"I am not homesick!" I answered. "Only—" and then I dropped on my knees, hid my face in my aunt's lap and burst out crying. I don't know what made me. I should never have thought of such a thing with my lady, who, though always kind, did never invite my caresses.
"What is it, dear heart? What makes thee cry? Tell Aunt Joyce what ails thee, my dear, tender lamb, now do?" said my aunt, who was apt, in times of interest, to return to her native Devon. I remember, as though it were yesterday, how sweetly sounded in mine ears the homely accent, and the words of endearment which I suppose might find some echo in my childish remembrance. Sure 'tis a cruel thing to deprive young creatures of those caresses which even the dumb beasts bestow upon their young. I have always thought that if my lady had been more tender and gentle with poor Randall, he might have been different.
"Only I can't stay here!" I sobbed at last. "Pretty soon Mother Benedict will send or come for me, and I shall have to go to the convent, to be shut up and never see any body, or run in the fields any more, and to wear a horrid gray robe, and a veil—" and here I broke down again.

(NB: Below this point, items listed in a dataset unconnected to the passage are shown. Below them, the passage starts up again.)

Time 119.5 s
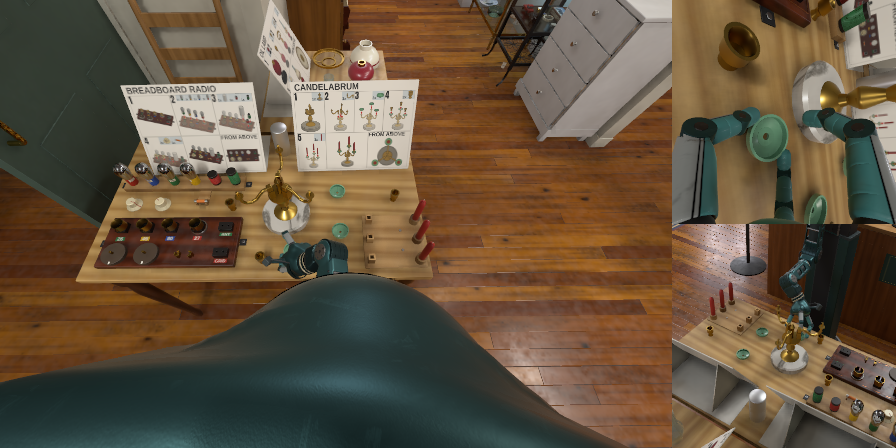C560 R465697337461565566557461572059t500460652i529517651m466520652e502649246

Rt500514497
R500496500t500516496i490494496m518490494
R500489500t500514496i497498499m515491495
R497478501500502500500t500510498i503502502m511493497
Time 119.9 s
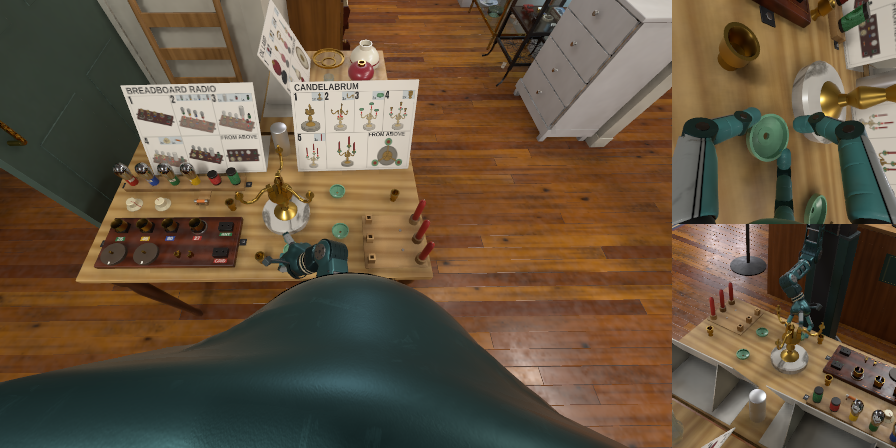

"My child, I think you are borrowing trouble!" said my aunt, with a perplexed look. "I thought you were coming to live with us. I heard nothing about any convent."
"But I am to go to the convent!" I answered. "My lady said so."
"Well, well, we will talk to my nephew about it!" said my aunt. "Don't cry any more, there's a lamb, but wash your face and come down stairs with me, and by and by we will go and take a walk in the fields and see the old people in the almshouses. Can you sew?"
"Oh yes, aunt!"
"Then you shall help me a little, if you will. I am making some napkins of old worn linen for one of the bedeswomen who has watering eyes, and you shall hem one for me. As for the convent, I would not trouble about that just now, at any rate. It will be time enough when you have to go there."
Somewhat comforted, I washed away the traces of my tears with the rosewater my aunt gave me, and followed her down stairs to the parlor, where my cousins were already sitting, the one at her sampler, the other at her lute, which she played very prettily for a child.
If my aunt was in a hurry for the napkins she gave me to hem, she did not act wisely in seating me at the window, for I saw so much to observe and admire that my work went on but slowly. But I suppose her object was rather to divert me from my grief, and in that she certainly succeeded. Now it was some gay nobleman of the court with two or three attendants, all glittering in gold and embroidery who passed by—now a showman with a tame jackanape or a dancing bear—then a priest under a gorgeous canopy, carrying the host in its splendid receptacle to some dying person.